TERRAFORMA EXO and the New Politics of Public Rituals

Words by Diego Putto

EXO, the latest format from Terraforma, seems to pose exactly this question—without necessarily offering a definitive answer. From the protected nature of Villa Arconati—a liminal, dreamlike, isolated space—the event has shifted into the living heart of the city, inside its parks, its flows, its cultural institutions. A radical transformation, yes, but not necessarily a renunciation. Rather, an experiment.

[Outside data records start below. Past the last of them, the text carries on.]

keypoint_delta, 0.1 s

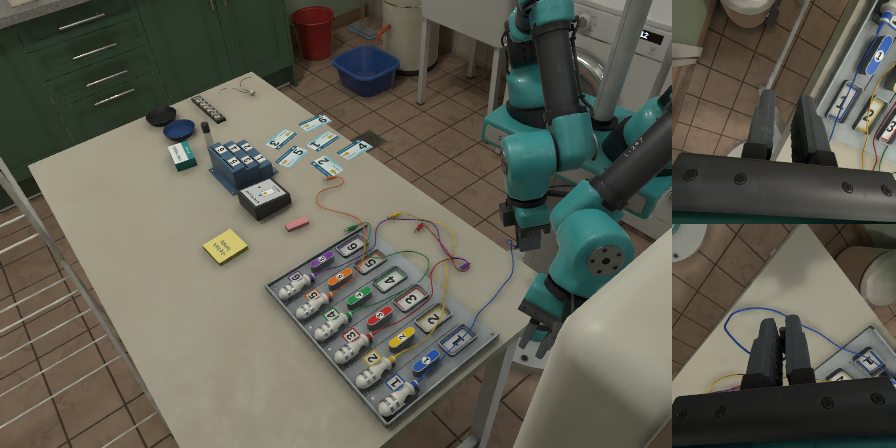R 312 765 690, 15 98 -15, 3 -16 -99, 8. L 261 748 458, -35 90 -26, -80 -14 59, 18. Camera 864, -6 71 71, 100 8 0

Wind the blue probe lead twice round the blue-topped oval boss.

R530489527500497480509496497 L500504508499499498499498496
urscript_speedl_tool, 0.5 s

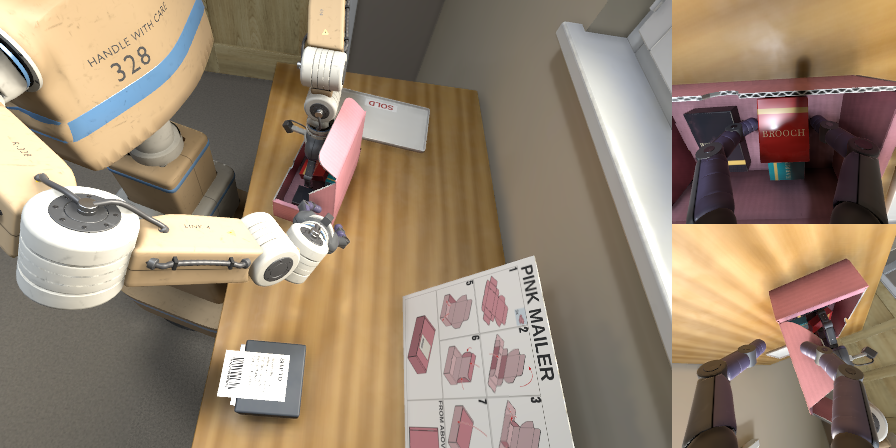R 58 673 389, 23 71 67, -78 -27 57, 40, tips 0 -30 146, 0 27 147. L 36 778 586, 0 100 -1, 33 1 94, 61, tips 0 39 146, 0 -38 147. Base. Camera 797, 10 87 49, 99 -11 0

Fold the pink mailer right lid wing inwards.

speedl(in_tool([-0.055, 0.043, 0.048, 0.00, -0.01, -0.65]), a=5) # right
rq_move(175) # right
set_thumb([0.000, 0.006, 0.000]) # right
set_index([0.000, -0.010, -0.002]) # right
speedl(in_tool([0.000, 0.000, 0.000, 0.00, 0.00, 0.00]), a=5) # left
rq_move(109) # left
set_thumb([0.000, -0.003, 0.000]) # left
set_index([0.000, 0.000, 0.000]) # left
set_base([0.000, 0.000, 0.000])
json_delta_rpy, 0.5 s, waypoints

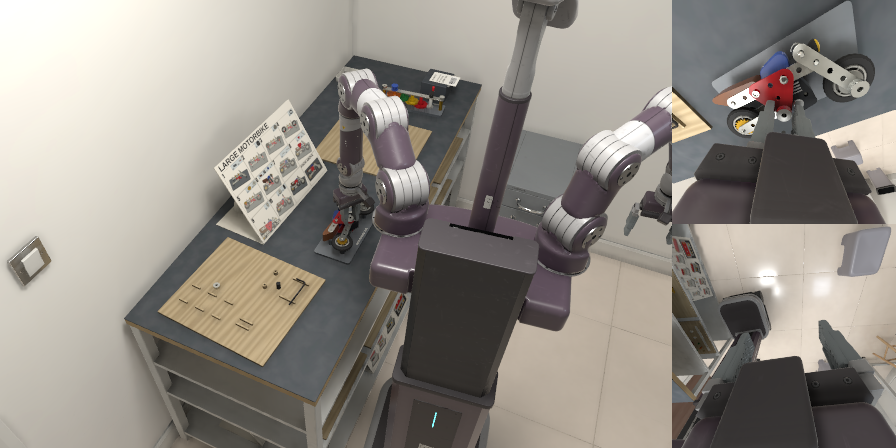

For the second year in a row, Milan hosted this constellation of performances, concerts, and sound installations in symbolic venues like Parco Sempione, Torre Branca, Triennale, and Teatro Principe. It’s no longer just a festival, but a kind of urban dramaturgy, in which musical gestures intertwine with civic rhythms in real time. And it’s precisely in this friction—between public openness and a desire for community—that EXO’s strength, and its fragility, lies.
In a key text for understanding the political force of the dancing body, The Coming Community by Giorgio Agamben, we read that “the festival is not meant to produce, but to suspend production.” It’s a collective exception, a shared pause that interrupts the time of utility. But what happens when that pause becomes part of a city’s cultural programming—among sponsorships, grants, and museum partnerships?
EXO doesn’t avoid this question—it makes it its operative ground. On the one hand, it embraces being part of the urban cultural machine; on the other, it works to stretch its limits, to push its thresholds, to experiment with hybrid forms. The result is a composite environment: a festival that doesn’t pretend to be marginal, but also doesn’t fully submit to the institutional narrative of inclusion. Instead, it inhabits ambiguity.

Among the most emblematic experiences of this edition was FAVN by Florian Hecker, co-curated by Unsound Festival and staged in the Palazzina Appiani—a neoclassical building once designed as a theatre of imperial power for Napoleon. Hecker turns the space into a zone of perceptual distortion. More than a concert, it’s a sensorial deconstruction—where listening becomes uncertain, even hallucinatory.
At the other extreme, atop the Gio Ponti-designed Torre Branca, Lorenzo Senni transforms the city skyline into a massive emotional surface. His endless mix of build-ups—mostly extracted from trance music and stripped of their climaxes—conjures a state of continuous suspension, a longing without resolution. An aesthetic of delay, perhaps also of desire.

One of the most powerful moments came with The Drum and the Bird, a project by Bill Kouligas in collaboration with Forensis, a research agency investigating forms of state and corporate violence. The piece focused on the colonial genocide carried out by Germany in Namibia—over 65,000 Herero and Nama were killed between 1904 and 1907. The performance didn’t aim to illustrate or moralize, but to create an auditory rupture, a living archive that made historical trauma resonate in the present.
Likewise, The Talk—a speculative audio-visual lecture staged in the Triennale Gardens during Milan’s Pride parade—used spoken word, ambient textures, and glitchy visuals to question the construction of narrative and perception. Here, the party becomes a problem of language. Or better: a place where language itself begins to disobey.

EXO doesn’t operate through neat oppositions—public/private, inside/outside, center/periphery—but through gradients, overlaps, contact zones. Its form adapts to complex environments without abandoning the critical question of what it means to exist as a festival today. It’s a celebration that knows it’s being watched, regulated, and yet tries to maintain a certain instability. It doesn’t explode—it vibrates.
At Teatro Principe, HiTech removed the barriers between the DJ booth and the crowd, reopening the symbolic and physical space of the dancefloor. In that simple act, there was something deeply political—not a nostalgic retreat into some lost underground, but a bold, present-tense affirmation: we’re here.
And maybe that’s the most radical gesture today: to keep dancing, inside the world, with all its contradictions.